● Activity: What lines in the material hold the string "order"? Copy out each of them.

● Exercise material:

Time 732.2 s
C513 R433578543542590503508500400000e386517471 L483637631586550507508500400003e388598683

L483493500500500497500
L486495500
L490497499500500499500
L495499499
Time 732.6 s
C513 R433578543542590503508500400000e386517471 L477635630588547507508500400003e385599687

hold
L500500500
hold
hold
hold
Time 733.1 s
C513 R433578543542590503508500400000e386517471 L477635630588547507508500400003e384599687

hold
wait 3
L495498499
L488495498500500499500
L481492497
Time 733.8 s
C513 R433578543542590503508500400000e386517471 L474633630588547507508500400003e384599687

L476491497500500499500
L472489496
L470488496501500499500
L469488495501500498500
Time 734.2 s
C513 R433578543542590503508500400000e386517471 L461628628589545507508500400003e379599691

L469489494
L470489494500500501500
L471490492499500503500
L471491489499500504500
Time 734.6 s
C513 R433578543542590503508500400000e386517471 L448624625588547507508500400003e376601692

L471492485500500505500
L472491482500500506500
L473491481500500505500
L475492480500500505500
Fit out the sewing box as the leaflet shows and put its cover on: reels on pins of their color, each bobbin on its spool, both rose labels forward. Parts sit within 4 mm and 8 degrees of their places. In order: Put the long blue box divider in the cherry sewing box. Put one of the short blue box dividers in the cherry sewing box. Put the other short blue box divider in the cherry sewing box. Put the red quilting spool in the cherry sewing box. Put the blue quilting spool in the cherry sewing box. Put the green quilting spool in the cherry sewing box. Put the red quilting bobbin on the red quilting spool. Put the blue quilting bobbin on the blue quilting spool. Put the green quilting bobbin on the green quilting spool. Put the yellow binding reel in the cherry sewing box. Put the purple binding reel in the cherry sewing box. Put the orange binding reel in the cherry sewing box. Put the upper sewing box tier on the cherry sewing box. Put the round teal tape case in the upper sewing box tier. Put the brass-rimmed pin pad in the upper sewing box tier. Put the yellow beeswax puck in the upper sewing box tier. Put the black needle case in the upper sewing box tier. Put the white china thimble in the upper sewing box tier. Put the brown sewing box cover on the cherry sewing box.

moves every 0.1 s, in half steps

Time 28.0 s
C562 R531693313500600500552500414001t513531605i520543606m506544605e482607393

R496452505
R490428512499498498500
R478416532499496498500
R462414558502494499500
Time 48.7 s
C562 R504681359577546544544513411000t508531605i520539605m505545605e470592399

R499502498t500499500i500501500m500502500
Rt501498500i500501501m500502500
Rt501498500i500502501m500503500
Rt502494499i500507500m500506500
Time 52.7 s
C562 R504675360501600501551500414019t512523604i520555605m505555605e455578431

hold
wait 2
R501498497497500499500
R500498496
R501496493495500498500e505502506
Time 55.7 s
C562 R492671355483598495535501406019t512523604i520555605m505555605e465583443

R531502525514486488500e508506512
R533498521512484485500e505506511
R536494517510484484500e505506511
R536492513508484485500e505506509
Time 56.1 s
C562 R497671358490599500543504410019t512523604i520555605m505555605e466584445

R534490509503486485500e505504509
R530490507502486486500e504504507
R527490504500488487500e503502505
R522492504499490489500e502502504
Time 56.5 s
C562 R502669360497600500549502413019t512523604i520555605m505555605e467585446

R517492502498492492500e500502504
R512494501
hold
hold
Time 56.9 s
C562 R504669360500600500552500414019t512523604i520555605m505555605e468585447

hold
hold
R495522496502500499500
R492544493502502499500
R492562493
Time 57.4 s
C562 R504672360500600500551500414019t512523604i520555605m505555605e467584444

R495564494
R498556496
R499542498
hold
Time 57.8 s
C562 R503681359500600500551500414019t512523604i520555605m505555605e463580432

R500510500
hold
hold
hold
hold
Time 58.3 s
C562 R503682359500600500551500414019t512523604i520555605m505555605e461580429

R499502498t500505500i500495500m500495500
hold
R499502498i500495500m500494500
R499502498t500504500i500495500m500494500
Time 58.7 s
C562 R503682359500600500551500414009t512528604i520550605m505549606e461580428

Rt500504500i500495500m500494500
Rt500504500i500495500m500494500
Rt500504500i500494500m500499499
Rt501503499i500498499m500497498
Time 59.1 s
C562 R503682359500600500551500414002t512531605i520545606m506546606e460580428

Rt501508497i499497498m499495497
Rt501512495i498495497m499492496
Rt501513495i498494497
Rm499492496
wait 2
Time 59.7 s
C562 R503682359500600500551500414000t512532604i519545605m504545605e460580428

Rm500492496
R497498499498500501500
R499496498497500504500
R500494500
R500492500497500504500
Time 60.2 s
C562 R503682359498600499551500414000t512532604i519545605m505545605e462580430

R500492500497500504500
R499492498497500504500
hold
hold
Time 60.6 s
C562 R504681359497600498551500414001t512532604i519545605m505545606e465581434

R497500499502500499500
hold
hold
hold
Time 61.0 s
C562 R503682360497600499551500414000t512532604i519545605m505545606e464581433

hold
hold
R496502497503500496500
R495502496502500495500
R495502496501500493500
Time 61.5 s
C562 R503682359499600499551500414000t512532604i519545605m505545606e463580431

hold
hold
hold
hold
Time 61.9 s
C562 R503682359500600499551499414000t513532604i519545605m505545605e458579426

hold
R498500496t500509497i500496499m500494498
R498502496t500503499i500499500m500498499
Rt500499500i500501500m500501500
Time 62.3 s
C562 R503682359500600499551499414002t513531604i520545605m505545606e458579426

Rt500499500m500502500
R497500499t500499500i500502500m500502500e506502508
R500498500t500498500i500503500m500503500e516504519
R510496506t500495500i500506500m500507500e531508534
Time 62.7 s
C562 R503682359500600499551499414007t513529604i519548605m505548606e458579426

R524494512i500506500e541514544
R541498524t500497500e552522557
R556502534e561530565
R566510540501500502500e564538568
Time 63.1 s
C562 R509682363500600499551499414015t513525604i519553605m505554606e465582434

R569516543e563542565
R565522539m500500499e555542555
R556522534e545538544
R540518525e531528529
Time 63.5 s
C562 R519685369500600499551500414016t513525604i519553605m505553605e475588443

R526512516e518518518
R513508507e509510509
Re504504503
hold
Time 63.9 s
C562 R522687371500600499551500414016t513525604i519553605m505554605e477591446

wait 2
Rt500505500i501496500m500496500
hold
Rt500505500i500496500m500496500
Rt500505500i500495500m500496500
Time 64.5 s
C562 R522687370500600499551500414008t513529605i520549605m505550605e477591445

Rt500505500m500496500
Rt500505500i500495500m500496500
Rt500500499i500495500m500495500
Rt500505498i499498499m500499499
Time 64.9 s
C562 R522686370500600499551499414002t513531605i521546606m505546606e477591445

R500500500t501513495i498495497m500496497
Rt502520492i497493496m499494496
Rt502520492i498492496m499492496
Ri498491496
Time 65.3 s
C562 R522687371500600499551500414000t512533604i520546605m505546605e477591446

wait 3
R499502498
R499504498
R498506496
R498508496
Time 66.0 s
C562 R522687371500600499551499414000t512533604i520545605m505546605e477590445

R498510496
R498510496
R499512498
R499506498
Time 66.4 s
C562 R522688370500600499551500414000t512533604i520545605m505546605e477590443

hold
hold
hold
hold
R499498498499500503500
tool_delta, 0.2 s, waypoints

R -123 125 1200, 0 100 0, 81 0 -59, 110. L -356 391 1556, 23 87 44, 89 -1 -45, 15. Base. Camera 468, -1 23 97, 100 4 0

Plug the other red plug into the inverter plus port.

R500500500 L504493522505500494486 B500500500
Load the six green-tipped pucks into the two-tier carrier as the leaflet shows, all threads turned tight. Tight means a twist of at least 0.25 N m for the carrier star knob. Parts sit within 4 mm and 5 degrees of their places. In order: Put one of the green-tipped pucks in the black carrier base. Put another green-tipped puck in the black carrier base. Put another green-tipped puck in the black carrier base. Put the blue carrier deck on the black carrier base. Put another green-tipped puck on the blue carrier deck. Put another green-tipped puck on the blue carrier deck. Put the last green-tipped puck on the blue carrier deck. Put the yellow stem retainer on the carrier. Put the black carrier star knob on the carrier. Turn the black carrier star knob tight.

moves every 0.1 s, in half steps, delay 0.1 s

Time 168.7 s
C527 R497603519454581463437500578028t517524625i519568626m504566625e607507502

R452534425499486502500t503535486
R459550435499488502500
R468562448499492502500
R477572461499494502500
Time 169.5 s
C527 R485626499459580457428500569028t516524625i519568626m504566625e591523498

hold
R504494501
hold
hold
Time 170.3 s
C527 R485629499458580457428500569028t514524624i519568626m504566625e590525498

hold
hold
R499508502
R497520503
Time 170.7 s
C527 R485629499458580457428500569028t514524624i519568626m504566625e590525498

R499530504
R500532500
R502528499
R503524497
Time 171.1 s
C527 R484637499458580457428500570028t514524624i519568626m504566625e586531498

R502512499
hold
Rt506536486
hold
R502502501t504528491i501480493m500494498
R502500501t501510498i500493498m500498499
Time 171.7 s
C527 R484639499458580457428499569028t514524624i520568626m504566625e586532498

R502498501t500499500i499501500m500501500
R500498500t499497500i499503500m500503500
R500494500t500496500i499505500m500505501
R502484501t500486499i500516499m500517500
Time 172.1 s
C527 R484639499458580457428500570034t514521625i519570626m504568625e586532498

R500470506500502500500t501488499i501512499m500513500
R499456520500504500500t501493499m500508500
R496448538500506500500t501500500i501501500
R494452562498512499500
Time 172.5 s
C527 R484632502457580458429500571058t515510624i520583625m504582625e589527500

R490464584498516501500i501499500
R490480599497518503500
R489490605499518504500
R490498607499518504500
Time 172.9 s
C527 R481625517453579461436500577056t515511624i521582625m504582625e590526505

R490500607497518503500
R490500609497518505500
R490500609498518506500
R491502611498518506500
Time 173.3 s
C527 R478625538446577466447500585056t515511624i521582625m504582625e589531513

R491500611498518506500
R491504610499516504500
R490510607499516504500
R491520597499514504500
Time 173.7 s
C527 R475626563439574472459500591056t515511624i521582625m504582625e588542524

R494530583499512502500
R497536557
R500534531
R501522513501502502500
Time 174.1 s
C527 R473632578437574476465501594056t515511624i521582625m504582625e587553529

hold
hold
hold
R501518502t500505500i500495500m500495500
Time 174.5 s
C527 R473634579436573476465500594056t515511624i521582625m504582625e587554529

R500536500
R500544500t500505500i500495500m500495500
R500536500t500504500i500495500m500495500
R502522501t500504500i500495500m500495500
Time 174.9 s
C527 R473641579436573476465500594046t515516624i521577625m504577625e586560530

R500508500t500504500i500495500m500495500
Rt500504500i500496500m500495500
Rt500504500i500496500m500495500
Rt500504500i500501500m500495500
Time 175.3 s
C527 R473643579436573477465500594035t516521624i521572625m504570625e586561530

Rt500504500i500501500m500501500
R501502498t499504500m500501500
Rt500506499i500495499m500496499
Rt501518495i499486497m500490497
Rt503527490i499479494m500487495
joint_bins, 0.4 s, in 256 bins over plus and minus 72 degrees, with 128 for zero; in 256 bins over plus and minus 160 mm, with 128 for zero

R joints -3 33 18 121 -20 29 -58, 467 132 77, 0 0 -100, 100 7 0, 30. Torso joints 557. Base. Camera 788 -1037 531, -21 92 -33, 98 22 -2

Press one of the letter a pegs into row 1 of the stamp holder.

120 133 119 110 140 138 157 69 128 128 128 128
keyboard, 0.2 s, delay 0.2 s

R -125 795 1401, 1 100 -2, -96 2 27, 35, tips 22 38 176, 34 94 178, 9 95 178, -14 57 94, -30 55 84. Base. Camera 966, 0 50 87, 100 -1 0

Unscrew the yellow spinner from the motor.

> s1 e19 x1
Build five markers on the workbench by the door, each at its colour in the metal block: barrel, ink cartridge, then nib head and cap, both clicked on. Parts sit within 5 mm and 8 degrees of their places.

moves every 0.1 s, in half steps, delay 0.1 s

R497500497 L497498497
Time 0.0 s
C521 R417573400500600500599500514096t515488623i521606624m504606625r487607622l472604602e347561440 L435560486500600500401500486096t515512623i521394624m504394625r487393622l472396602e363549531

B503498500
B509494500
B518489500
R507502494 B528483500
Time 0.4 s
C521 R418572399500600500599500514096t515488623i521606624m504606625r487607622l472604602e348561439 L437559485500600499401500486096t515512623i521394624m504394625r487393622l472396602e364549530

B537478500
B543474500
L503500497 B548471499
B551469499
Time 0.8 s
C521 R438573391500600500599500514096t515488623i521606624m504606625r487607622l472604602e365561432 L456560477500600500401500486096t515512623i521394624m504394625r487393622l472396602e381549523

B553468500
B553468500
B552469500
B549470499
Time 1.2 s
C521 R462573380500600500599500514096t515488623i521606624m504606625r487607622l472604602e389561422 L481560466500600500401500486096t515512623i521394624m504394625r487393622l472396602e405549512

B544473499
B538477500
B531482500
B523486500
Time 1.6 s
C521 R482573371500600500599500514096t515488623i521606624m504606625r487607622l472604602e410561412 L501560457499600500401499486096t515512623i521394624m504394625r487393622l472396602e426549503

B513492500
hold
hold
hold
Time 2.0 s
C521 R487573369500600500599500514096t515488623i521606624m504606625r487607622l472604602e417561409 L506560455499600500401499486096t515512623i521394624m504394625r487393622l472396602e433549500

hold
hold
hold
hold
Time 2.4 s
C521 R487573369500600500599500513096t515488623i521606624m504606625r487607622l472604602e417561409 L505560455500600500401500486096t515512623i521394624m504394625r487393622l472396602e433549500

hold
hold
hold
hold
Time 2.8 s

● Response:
Fit out the sewing box as the leaflet shows and put its cover on: reels on pins of their color, each bobbin on its spool, both rose labels forward. Parts sit within 4 mm and 8 degrees of their places. In order: Put the long blue box divider in the cherry sewing box. Put one of the short blue box dividers in the cherry sewing box. Put the other short blue box divider in the cherry sewing box. Put the red quilting spool in the cherry sewing box. Put the blue quilting spool in the cherry sewing box. Put the green quilting spool in the cherry sewing box. Put the red quilting bobbin on the red quilting spool. Put the blue quilting bobbin on the blue quilting spool. Put the green quilting bobbin on the green quilting spool. Put the yellow binding reel in the cherry sewing box. Put the purple binding reel in the cherry sewing box. Put the orange binding reel in the cherry sewing box. Put the upper sewing box tier on the cherry sewing box. Put the round teal tape case in the upper sewing box tier. Put the brass-rimmed pin pad in the upper sewing box tier. Put the yellow beeswax puck in the upper sewing box tier. Put the black needle case in the upper sewing box tier. Put the white china thimble in the upper sewing box tier. Put the brown sewing box cover on the cherry sewing box.
Load the six green-tipped pucks into the two-tier carrier as the leaflet shows, all threads turned tight. Tight means a twist of at least 0.25 N m for the carrier star knob. Parts sit within 4 mm and 5 degrees of their places. In order: Put one of the green-tipped pucks in the black carrier base. Put another green-tipped puck in the black carrier base. Put another green-tipped puck in the black carrier base. Put the blue carrier deck on the black carrier base. Put another green-tipped puck on the blue carrier deck. Put another green-tipped puck on the blue carrier deck. Put the last green-tipped puck on the blue carrier deck. Put the yellow stem retainer on the carrier. Put the black carrier star knob on the carrier. Turn the black carrier star knob tight.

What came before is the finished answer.